“Bah!” said Adrian. “Take that horrid thing away.”
“Oh! I beg your pardon,” answered Foy, shuffling the finger back into his pocket, “you don’t mind the dagger, do you? No? Well, then, mother, that mail shirt of yours is the best that was ever made; this knife broke on it like a carrot, though, by the way, it’s uncommonly sticky wear when you haven’t changed it for three days, and I shall be glad enough to get it off.”

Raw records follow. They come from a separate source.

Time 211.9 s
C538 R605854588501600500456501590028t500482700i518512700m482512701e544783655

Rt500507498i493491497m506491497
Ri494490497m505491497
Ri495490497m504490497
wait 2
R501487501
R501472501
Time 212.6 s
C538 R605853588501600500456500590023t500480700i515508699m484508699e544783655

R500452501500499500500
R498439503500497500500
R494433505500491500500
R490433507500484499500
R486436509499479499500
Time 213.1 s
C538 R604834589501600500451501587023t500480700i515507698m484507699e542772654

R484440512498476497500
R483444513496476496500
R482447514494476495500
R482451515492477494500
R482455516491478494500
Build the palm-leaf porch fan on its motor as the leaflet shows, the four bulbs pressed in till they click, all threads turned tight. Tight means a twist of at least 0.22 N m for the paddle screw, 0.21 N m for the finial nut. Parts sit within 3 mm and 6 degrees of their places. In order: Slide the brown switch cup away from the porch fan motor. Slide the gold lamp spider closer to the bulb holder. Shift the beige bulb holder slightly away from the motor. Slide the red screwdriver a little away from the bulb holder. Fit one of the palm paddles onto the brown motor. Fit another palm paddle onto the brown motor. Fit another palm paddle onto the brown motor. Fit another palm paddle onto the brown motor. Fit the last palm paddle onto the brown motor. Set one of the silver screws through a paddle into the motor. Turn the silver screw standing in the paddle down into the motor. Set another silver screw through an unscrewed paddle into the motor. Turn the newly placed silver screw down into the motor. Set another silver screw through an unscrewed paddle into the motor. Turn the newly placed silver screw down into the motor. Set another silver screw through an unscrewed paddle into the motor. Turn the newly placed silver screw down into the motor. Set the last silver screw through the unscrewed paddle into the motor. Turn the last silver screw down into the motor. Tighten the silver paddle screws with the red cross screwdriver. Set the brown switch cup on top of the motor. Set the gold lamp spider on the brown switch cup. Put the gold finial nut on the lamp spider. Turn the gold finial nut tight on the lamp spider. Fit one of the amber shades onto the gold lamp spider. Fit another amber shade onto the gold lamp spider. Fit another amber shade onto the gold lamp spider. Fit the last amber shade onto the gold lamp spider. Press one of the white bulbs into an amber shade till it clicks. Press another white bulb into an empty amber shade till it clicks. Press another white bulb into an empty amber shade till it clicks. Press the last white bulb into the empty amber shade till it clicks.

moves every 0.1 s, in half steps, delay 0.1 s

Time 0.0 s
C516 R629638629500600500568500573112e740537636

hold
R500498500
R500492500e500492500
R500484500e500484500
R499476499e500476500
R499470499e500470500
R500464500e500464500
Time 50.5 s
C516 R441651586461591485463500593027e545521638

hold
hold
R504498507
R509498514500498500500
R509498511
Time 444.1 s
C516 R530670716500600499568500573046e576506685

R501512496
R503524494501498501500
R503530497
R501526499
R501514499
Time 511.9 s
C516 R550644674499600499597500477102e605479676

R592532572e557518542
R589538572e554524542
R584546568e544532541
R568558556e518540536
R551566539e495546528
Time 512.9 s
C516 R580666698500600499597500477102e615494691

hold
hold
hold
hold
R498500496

“Evidently Foy has a story to tell,” said Adrian wearily, “and the sooner he rids his mind of it the sooner he will be able to wash. I suggest, Foy, that you should begin at the beginning.”
So Foy began at the beginning, and his tale proved sufficiently moving to interest even the soul-worn Adrian. Some portions of it he softened down, and some of it he suppressed for the sake of Elsa—not very successfully, indeed, for Foy was no diplomatist, and her quick imagination filled the gaps. Another part—that which concerned her future and his own—of necessity he omitted altogether. He told them very briefly, however, of the flight from The Hague, of the sinking of the Government boat, of the run through the gale to the Haarlem Mere with the dead pilot on board and the Spanish ship behind, and of the secret midnight burying of the treasure.
“Where did you bury it?” asked Adrian.
“I have not the slightest idea,” said Foy. “I believe there are about three hundred islets in that part of the Mere, and all I know is that we dug a hole in one of them and stuck it in. However,” he went on in a burst of confidence, “we made a map of the place, that is—” Here he broke off with a howl of pain, for an accident had happened.
While this narrative was proceeding, Martin, who was standing by him saying “Ja” and “Neen” at intervals, as Adrian foresaw he would, had unbuckled the great sword Silence, and in an abstracted manner was amusing himself by throwing it towards the ceiling hilt downwards, and as it fell catching it in his hand. Now, most unaccountably, he looked the other way and missed his catch, with the result that the handle of the heavy weapon fell exactly upon Foy’s left foot and then clattered to the ground.
“You awkward beast!” roared Foy, “you have crushed my toes,” and he hopped towards a chair upon one leg.
“Your pardon, master,” said Martin. “I know it was careless; my mother always told me that I was careless, but so was my father before me.”
Adrian, overcome by the fearful crash, closed his eyes and sighed.
“Look,” said Lysbeth in a fury, “he is fainting; I knew that would be the end of all your noise. If you are not careful we shall have him breaking another vessel. Go out of the room, all of you. You can finish telling the story downstairs,” and she drove them before her as a farmer’s wife drives fowls.
“Martin,” said Foy on the stairs, where they found themselves together for a minute, for at the first signs of the storm Dirk had preceded them, “why did you drop that accursed great sword of yours upon my foot?”